The reason why hotels are the target is obvious – most of the rich stay in these places and are easy pools of prospects. More than that, the victims often do not notice that their information has been stolen until after several months have gone by. By the time the victim realizes what has happened; the perpetrator has already hidden with ease and has probably moved on to its next target.

Although most hotels boast of unparalleled physical security, few can totally and confidently claim that their information and data security is as strong. Such security varies from one hotel to another, making it easier for hackers to do their jobs. Security investigator Anthony C. Roman espouses that hotels are rich pools of credit card information. At hotels with inadequate security, credit information is stolen from thousands of people. He adds that the existing security in most hotels at present is so simple that even the simplest codes and / or methods are used by hackers to decode and steal information.

The rationale behind this phenomenon could be that with the economy going downhill, the hotel industry had the need to cut back on expenses. Unfortunately, the industry decided to not invest in data security. It is therefore expected that small-scale hotels, or hotels in smaller chains, would have less security than larger companies.
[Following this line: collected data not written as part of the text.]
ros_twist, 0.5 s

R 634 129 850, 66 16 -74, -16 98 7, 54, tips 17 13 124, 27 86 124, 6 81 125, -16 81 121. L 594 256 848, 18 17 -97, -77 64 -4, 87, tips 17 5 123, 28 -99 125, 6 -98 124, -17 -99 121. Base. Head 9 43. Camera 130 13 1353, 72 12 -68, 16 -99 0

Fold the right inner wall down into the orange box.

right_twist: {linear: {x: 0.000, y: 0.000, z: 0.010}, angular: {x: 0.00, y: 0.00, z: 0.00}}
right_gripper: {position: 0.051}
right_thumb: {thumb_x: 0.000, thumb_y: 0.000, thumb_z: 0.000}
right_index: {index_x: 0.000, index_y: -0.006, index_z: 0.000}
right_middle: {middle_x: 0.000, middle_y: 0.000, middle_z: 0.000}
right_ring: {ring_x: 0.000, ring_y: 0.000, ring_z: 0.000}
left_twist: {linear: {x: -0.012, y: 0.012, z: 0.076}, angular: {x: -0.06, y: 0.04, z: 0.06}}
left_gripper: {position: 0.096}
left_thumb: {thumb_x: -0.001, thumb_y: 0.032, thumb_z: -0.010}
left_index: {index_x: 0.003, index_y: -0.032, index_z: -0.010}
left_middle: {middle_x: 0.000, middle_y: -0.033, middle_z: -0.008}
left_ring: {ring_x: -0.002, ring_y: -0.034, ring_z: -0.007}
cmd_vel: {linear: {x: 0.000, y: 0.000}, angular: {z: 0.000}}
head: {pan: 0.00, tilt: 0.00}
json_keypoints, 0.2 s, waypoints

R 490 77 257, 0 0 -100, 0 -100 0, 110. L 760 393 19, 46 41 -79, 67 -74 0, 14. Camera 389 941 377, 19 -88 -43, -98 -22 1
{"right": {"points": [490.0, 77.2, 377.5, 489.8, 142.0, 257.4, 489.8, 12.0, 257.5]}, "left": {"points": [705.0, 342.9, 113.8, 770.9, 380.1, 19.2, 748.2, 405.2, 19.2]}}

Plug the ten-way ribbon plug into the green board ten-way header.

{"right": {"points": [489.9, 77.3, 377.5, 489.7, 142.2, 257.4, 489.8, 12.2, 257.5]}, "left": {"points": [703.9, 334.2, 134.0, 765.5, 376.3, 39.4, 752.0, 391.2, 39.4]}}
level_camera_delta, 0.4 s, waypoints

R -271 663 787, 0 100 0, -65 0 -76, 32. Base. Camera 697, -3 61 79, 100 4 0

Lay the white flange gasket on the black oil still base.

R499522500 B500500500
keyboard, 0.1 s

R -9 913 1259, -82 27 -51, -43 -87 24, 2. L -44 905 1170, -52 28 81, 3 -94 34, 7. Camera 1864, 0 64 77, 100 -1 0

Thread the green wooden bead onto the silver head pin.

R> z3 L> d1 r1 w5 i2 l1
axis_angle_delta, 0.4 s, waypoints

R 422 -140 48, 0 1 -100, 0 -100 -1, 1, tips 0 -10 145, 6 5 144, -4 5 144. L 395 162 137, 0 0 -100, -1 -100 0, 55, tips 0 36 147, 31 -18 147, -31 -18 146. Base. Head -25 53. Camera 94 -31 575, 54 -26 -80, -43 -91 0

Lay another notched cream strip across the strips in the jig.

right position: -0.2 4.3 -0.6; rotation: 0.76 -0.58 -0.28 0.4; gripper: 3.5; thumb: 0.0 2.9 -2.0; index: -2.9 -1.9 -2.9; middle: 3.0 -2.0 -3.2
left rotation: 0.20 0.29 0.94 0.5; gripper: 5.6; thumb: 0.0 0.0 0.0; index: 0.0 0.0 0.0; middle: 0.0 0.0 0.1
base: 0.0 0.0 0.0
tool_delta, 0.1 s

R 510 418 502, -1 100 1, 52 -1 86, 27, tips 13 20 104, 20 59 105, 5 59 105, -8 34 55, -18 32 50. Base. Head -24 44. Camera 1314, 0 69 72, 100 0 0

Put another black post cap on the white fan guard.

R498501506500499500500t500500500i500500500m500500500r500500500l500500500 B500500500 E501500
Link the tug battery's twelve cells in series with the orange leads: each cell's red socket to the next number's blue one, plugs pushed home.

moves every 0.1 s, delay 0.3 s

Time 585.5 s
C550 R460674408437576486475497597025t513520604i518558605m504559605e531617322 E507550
Although there is a large possibility that this notion is true, it is not always the case. Destination Hotels and Resorts, one of the more high-end hotel chains, admitted last month that some information may have been taken against their will, putting more than 700 of their patrons ill at ease and complaining at the expenses suddenly charged to their accounts.

As of late, the government as well as hotel industry managers seem to be at a loss in tracing who the hackers are, and have trouble predicting when they will strike. Still, the fact remains that this stealing of information happens with a consistency that leaves all the victims dumbfounded.

Trying to salvage this current terrifying trend, credit card companies, have been pressuring hotels to implement uniform standards for safety and security. Credit card companies have been losing income from this constant hacking, mainly because they are the ones caught with the bills of misused credit.